Q. I'm glad you mentioned the weight bench, because I did an interview with Abdul during high school and I swear I was like, is that weight bench in his living room? He was on the bench during the interview.

JAMES FRANKLIN: Like a zoom call?

Q. Yeah.

JAMES FRANKLIN: It's literally right when you walk in. A lot of you guys probably have been in some of those Philadelphia neighborhoods, and you open up the front door and it's the living room and goes back into the kitchen, and right to the left you go up to the stairs. Literally soon as you walked in it, it was right there.

And it wasn't like some of these things are for show. Like you're doing the interview so you sit on the weight bench. I can guarantee it was not for show.

Q. I took that from that.


Q. How much more can he handle mentally? You mention him playing fast and getting to this point because of that maturity. How much more do you think he can handle, and then secondly, where is Dani on that trajectory?

JAMES FRANKLIN: Yeah, I think he can handle more, but I think you have to be careful, because if not, you get greedy. You have a true freshman having success and you start putting more on his plate and he doesn't have the same type of success.

It's not just learning the defense. It's learning the offense and all the adjustments that take place when people trade or shift a tight end, or when they motion in the back or when they motion the receiver or when they end up in unbalanced or FSL, which is formation it the sideline, or some people call it FIB, formation into the boundary, and how that affects your rules.

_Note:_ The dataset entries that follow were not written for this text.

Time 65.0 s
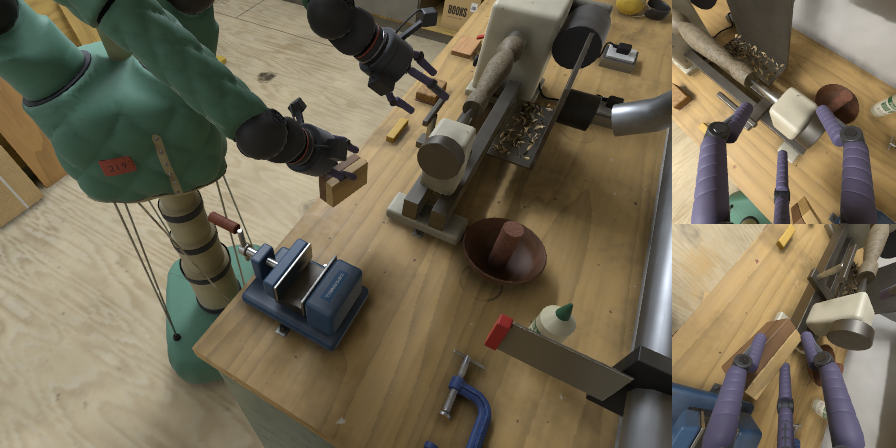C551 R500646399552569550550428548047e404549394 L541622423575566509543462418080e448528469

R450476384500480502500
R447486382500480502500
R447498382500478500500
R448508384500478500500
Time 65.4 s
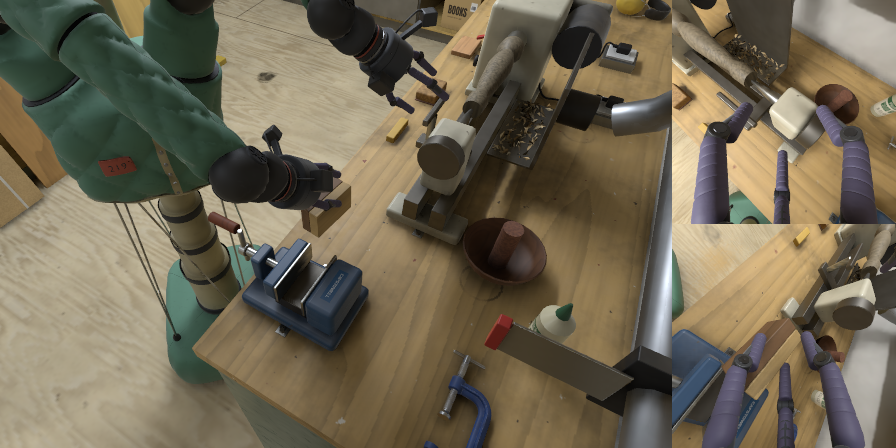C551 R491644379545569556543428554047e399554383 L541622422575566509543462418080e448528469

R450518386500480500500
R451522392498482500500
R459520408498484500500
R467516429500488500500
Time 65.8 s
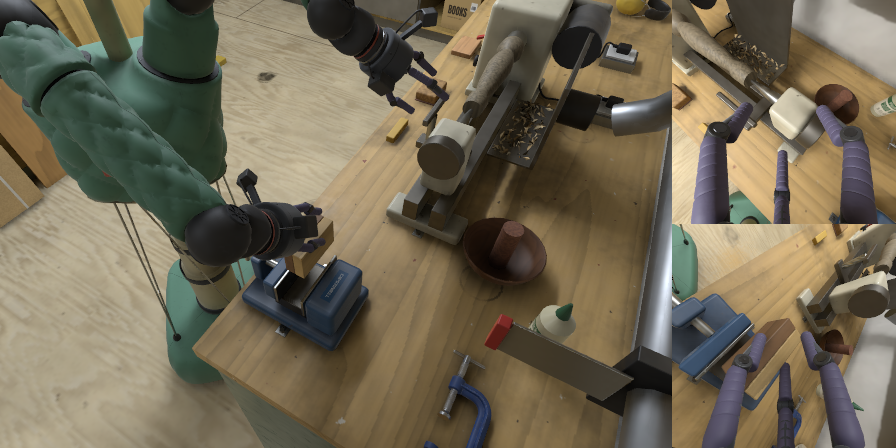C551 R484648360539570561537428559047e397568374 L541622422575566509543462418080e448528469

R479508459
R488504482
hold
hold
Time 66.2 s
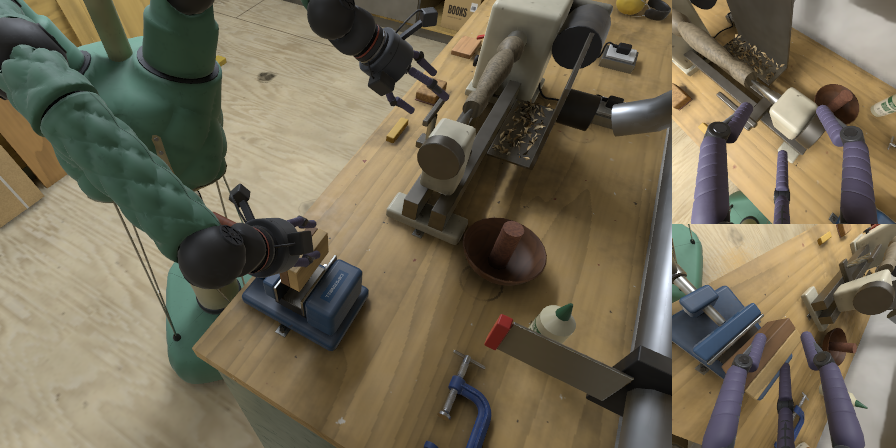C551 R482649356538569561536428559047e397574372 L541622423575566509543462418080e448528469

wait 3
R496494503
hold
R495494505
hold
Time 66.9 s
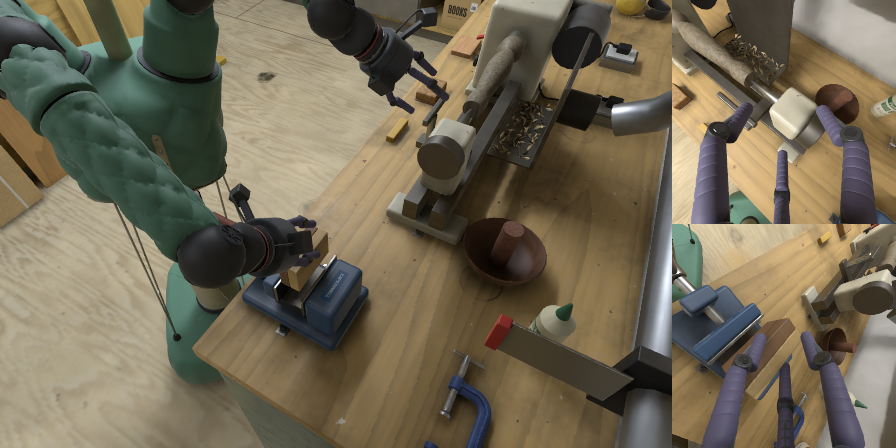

That's what people are trying to do with motions and shifts and things like that. They're trying to give the linebackers and the defense indecision. So for us, we want to continue to help him grow and evolve. But it's always that fine line that you don't do too much that now he's thinking more than he's playing.

Right now he's playing pretty well, so we'll continue to look at that. It's just a fine line of how much more we put on his plate. Each week there will be a new challenge and how much they do offensively.

Dani, there is a little bit less for a defensive lineman in terms of learning. I think you guys have seen he is physically ready and prepared to play. Another high school as we know McDonogh High School, we have had a ton of success with players from that high school coming here and thriving. Part of that is because McDonogh High School does a great job.

But we've worked out really well. Those kids have come here and been prepared academically, physically prepared, mentally prepared, and have adjust the well. I think the number of big brothers he has help with that process has been good, too.

So I think you'll see his opportunities continue to grow as the year goes on, and his success. But he's also another mature kid. Physically, emotionally mature kid. He's always been super focused. Where he's maybe different than others, and I don't know how much this has been covered, Dani is actually from Delaware, and he boarded at McDonogh, he was a boarding student.

So he also has the aspect like this isn't his first time away from home like some of the guys that had to make at that adjustment. He already made this adjustment, which has been helpful. He's also been one of the guys I think you guys have heard me talk about in the past, like he had his own dorm room at McDonogh, and that was a big part in the recruiting process, which a lot of schools that we recruit against either have athletic dorms or football-specific dorms. Auburn just built a football dorm which people are going to say you're not allowed to do that.

There is a way to do it within the rules and still get the same thing accomplished. That was part, that was a big part in the recruiting process. We lost a kid a few years ago because we didn't have singles for the football team like other schools do. That kid got drafted and now is playing in the NFL, and we almost lost Dani over it.

So he's been really good and is adjusting well.